— Какой ещё дождик? — удивился Нафтоли и испуганно глянул на говорившего.
— Не бойтесь, я не сумасшедший, — криво усмехнулся тот, правильно поняв реакцию Нафтоли. — Хотя тут впору и свихнуться. Я ведь здесь уже третьи сутки. Стыдно сказать, мочу собственную пил, чтобы не упасть от жажды. Два раза вызывали на допрос, требовали, чтобы я отдал им «добровольно» всё, что заработал. А «золотым дождиком» люди всё это называют, потому что эти хотят, чтобы на них дождь из золота посыпался. Раньше приходили и обыскивали, но не все ведь дома имущество держат, так они теперь мучают тех, у кого может что-то быть. Говорят, и женская камера такая же есть. Представляете? И там тоже не выпускают, пока не подпишешь дарственную.
— А если у меня в самом деле ничего нет? — спросил Нафтоли.
— Этим мерзавцам не объяснишь, — вздохнул собеседник. — Они ничему не верят. Меня уже два раза на допросы вызывали. Следователь эдак вежливо улыбается, спрашивает, надумал ли дарить своё богатство Советской власти, наливает в стакан воду, кажется, вот-вот протянет тебе. А как только откажешься — пить не даёт и тут же обратно, в эту душегубку.
Он хотел что-то добавить, но тут из глубины камеры кто-то закричал:
— Стучите в дверь! Плохо человеку! Сознание потерял!
Нафтоли с соседом забарабанили в дверь. Из-за тесноты стучать было трудно, но всё же через пару минут раздался скрежет и окошко в двери приоткрылoсь.
— В чём дело? — сердито спросил тюремщик.
— Помиpает человек! — закричал кто-то.
— Ладно, выталкивайте, — пробурчал конвоир и открыл дверь. — Из камеры не выходить! — рявкнул он на Нафтоли, попытавшегося подвинуться и освободить проход. — Петров, Иванченко! — крикнул он куда-то в сторону.
С большим трудом, кряхтя и обливаясь потом, обитатели камеры вытолкнули наружу невысокого мужчину лет 60 с бородкой клинышком на бледном лице c закрытыми глазами.
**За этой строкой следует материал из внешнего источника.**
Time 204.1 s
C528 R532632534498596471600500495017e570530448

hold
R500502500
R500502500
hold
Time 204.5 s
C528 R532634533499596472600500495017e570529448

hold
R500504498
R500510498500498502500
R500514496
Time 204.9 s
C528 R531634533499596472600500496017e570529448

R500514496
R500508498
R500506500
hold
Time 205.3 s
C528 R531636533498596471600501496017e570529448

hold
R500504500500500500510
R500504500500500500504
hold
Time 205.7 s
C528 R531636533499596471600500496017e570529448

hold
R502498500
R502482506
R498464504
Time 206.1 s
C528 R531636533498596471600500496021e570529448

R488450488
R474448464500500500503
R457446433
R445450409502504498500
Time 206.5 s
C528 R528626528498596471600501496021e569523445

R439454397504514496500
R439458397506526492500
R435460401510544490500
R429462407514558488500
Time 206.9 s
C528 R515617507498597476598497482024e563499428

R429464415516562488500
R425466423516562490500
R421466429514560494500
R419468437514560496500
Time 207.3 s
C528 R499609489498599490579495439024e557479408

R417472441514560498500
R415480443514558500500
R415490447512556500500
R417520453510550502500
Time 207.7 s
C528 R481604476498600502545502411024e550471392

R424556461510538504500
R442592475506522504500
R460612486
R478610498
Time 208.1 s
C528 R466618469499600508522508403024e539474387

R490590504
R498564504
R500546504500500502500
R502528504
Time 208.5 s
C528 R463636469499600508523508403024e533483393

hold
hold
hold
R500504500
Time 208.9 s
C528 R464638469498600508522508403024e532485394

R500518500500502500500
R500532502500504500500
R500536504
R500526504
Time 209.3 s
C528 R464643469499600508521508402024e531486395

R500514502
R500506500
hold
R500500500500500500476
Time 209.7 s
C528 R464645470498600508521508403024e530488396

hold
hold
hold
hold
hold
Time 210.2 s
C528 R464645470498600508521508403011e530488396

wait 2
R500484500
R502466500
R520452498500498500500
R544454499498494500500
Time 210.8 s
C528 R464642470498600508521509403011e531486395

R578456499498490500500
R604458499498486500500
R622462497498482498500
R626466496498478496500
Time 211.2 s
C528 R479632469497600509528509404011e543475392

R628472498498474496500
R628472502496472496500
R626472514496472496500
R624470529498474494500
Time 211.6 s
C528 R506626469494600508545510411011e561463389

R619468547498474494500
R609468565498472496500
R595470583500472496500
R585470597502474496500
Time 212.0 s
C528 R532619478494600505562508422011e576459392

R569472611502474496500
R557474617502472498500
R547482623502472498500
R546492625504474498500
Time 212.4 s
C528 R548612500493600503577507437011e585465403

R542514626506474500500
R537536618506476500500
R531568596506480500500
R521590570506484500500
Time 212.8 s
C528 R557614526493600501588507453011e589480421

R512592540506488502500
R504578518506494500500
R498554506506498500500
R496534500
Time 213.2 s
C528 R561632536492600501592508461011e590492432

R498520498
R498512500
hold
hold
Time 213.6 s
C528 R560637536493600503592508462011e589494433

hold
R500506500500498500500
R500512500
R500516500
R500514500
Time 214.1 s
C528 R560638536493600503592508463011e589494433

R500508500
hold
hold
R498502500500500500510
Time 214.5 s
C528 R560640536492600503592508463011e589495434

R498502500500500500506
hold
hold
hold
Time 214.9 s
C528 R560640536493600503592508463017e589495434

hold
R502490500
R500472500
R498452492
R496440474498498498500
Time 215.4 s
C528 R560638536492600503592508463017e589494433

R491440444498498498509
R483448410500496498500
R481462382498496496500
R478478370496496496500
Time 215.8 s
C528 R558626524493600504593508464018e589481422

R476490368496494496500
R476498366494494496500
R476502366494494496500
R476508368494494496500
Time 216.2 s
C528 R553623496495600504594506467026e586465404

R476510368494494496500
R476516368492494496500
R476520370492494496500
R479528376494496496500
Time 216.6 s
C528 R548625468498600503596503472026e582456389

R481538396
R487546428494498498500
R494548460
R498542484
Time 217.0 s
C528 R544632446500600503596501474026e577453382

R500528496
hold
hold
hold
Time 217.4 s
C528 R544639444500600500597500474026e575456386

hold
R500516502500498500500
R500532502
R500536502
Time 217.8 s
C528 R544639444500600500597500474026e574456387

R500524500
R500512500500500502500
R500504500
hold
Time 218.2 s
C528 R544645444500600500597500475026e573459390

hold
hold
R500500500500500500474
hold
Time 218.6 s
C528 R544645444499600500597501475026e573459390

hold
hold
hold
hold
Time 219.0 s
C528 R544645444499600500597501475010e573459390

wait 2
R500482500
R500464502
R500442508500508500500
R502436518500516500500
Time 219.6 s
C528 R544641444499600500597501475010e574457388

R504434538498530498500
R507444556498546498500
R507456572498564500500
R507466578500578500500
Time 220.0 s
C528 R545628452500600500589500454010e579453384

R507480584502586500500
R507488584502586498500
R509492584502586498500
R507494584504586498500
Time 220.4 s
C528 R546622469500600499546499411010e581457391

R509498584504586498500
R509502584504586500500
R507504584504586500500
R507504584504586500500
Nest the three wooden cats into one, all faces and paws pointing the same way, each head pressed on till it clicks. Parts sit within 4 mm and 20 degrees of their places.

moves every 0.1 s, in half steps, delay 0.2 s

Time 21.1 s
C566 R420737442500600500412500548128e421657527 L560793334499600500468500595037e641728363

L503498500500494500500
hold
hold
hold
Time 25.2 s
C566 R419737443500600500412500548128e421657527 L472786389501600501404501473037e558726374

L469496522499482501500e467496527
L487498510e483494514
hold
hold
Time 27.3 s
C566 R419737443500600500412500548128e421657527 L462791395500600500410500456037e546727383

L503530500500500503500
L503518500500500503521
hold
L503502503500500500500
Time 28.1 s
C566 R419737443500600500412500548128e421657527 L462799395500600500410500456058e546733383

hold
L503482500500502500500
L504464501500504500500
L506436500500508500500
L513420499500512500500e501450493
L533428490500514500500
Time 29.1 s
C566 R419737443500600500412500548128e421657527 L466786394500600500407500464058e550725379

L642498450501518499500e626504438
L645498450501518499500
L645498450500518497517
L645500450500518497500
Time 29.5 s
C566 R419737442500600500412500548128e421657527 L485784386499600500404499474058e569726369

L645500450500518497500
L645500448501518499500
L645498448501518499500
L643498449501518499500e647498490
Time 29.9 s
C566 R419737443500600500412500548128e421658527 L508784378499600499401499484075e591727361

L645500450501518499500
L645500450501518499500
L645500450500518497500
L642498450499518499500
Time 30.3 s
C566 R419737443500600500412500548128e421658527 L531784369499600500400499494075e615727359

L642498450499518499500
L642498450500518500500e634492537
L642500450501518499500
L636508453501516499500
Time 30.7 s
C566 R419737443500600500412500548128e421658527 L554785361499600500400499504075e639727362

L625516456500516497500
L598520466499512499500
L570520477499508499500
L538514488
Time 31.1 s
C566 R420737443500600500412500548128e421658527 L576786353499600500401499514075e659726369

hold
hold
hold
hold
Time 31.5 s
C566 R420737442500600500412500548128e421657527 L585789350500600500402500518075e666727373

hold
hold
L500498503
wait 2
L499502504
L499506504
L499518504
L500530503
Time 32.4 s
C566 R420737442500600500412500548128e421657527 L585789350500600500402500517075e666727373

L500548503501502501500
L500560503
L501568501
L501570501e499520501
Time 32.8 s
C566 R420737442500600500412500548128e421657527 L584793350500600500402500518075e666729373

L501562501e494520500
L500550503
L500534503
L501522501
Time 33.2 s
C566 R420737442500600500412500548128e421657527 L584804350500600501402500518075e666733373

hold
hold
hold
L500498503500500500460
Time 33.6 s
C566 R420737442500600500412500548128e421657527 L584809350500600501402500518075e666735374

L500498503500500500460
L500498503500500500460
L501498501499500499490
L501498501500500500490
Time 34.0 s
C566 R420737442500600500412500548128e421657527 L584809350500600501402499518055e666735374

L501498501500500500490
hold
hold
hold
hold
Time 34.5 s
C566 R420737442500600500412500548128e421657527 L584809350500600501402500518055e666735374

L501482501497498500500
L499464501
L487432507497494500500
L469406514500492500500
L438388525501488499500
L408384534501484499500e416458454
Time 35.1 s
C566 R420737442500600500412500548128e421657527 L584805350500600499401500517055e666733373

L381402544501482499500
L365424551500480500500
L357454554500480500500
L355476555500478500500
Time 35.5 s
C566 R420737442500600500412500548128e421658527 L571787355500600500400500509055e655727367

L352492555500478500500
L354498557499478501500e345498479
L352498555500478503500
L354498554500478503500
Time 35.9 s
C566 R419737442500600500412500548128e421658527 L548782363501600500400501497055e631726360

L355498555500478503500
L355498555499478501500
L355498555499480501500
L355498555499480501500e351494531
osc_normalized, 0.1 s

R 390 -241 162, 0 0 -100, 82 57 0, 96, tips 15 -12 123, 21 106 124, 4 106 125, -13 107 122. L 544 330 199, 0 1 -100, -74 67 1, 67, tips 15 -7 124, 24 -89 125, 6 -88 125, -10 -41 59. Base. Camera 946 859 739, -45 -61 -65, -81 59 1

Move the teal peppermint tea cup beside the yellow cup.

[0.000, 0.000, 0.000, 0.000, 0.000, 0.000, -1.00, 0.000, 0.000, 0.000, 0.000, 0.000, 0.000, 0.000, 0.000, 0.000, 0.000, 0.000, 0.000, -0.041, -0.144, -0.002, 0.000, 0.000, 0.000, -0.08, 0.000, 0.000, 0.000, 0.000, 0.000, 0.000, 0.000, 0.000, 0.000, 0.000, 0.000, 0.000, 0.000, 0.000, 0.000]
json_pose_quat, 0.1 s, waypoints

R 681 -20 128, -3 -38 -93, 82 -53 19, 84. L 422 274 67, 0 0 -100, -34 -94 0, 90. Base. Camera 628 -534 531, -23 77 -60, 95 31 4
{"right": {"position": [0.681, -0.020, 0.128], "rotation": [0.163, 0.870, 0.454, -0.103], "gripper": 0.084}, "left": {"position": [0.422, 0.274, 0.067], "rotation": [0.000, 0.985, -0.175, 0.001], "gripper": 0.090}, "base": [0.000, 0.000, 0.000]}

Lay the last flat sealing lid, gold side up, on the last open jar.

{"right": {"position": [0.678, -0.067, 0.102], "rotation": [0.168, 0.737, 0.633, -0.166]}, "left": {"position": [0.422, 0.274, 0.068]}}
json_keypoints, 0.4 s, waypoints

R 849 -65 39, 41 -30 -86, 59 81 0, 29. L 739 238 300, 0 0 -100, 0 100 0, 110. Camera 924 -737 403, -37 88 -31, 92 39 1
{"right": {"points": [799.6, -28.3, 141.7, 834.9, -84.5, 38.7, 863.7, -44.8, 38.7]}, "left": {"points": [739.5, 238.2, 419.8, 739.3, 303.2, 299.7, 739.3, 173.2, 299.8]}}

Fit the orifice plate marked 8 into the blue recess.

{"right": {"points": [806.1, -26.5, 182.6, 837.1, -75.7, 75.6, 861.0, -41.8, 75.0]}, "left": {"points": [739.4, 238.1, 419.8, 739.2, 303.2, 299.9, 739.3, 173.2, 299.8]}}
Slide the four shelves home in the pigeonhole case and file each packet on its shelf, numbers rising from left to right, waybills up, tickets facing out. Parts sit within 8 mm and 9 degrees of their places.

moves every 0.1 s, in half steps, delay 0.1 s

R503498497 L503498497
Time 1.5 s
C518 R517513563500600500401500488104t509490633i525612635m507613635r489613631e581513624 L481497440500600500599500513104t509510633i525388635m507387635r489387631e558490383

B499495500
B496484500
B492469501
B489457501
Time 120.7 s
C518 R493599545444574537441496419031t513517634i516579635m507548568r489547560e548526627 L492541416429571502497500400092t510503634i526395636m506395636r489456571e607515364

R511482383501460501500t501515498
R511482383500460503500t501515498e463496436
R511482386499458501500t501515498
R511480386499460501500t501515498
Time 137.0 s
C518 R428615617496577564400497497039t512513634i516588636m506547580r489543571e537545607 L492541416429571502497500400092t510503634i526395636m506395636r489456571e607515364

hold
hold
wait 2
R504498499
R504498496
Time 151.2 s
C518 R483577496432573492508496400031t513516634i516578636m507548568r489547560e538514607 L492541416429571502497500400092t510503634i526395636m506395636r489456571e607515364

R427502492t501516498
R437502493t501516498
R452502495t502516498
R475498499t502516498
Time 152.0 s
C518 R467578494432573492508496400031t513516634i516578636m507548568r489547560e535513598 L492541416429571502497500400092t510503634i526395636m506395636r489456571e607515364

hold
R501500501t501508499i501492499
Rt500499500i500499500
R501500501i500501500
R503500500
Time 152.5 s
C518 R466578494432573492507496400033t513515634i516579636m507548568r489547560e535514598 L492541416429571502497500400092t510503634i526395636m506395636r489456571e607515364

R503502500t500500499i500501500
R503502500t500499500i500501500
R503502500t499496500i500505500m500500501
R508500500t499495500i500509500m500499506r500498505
Двое конвоиров, подошедших на окрик первого, подхватили его за локти и потащили. Дверь снова захлопнулась.
— Что с ним? — поинтересовался чей-то густой бас.
— За сердце держался, — ответил молодой тенорок где-то справа. — Всё волновался, как жена больная одна дома справится.
— О жене беспокоился, а как бы сам не умер, — проворчал обладатель баса.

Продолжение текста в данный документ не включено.